Pour observer et capter les émergences, il faut savoir prendre le temps et trouver une certaine sérénité, esprit impossible à acquérir lorsque les collaborateurs courent après le temps pour atteindre les objectifs toujours plus ambitieux de la planification stratégique ou lorsqu’ils sont empêtrés dans les processus de plus en plus nombreux de l’efficience opérationnelle. De plus, la planification stratégique et le management par objectifs limitent la vision et ne permettent pas de s’ouvrir aux opportunités. Henry Mintzberg, un des gourous du management américain, disait que « les stratégies explicites sont des œillères qui obligent à regarder droit devant soi et empêchent de voir autour ».

Flexibilité organisationnelle

Une fois les nouvelles idées et opportunités identifiées, les entreprises pourront les transformer rapidement en bénéfices en augmentant leur flexibilité organisationnelle, c’est le passage à l’été, à l’agir. Cette flexibilité ne peut pas s’obtenir avec la planification stratégique car les ressources financières et humaines sont déjà allouées à d’autres projets.

La plupart des entrepreneurs aujourd’hui sont en fait des créateurs qui n’ont pas eu la chance de les réaliser leurs idées dans leurs entreprises car elles n’étaient pas en phase avec les plans de l’entreprise. L’entreprise ne capitalise sur le capital humain qu’elle a elle-même développé. Elle a besoin d’un espace pour l’expérimentation.

La planification stratégique impose le changement, en faisant coïncider les ressources aux opportunités déjà identifiées et à travers des objectifs concrets attribués à chacun des collaborateurs : « the right man at the right place ». C’est un paradigme qui laisse peu de liberté aux collaborateurs qui résisteront inévitablement au changement.
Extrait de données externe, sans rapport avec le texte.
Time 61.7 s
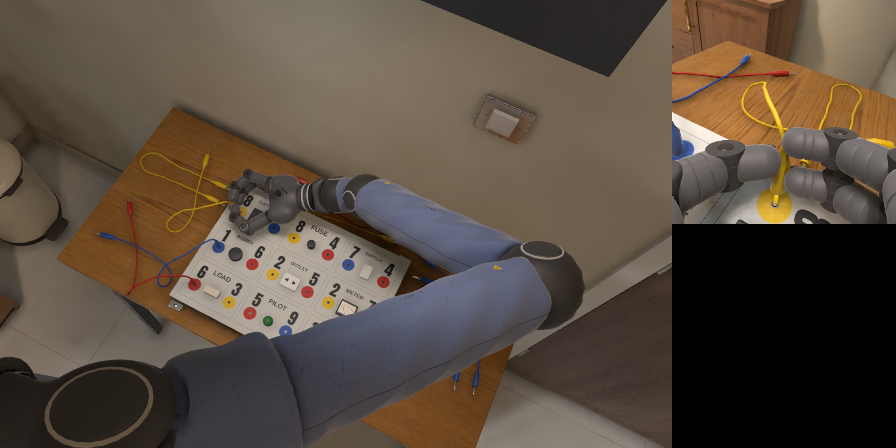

Le processus circulaire de la synchronisation stratégique crée au contraire une distorsion entre l’ambition et les ressources.  Cet espace entre idéalisme et réalisme est créateur de motivation, de mobilisation, de créativité et d’adaptabilité. Les collaborateurs sont co-créateurs de la stratégie, ils peuvent expérimenter leurs idées pour parvenir à des projets vraiment innovants et créateurs de richesse pour l’entreprise.